O novo projeto de Ricardo Vice Santos e Blixt já captou investidores e começa a captar também utilizadores. «Já temos utilizadores em 63 países diferentes. Nesta altura, interessa menos o volume total de utilizadores, interessa mais o impacto que conseguimos ter em quem utiliza a aplicação».

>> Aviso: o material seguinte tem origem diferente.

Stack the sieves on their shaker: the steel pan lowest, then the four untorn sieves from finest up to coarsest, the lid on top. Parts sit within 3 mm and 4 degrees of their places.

Uma das avaliações positivas que a Roger tem recebido vem da parte dos médicos:«recebi já um e-mail de um médico dos Estados Unidos que está a utilizá-lo com a equipa. Há leis que dizem que não se podem guardar dados dos pacientes durante mais do que determinado tempo, leis de proteção de dados, neste caso a comunicação pode ser feita pelo Roger, porque as mensagens só estão guardadas por 48 horas».
Além disso, «há pessoas cegas a usar, ou com dificuldades motoras, dada a simplicidade de utilização», concluiu Ricardo Vice Santos.